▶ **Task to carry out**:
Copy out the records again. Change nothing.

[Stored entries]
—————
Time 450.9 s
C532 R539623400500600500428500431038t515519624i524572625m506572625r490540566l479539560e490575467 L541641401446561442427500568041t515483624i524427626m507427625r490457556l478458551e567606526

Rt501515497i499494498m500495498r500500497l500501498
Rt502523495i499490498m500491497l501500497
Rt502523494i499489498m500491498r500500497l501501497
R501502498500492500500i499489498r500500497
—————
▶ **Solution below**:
Time 450.9 s
C532 R539623400500600500428500431038t515519624i524572625m506572625r490540566l479539560e490575467 L541641401446561442427500568041t515483624i524427626m507427625r490457556l478458551e567606526

Rt501515497i499494498m500495498r500500497l500501498
Rt502523495i499490498m500491497l501500497
Rt502523494i499489498m500491498r500500497l501501497
R501502498500492500500i499489498r500500497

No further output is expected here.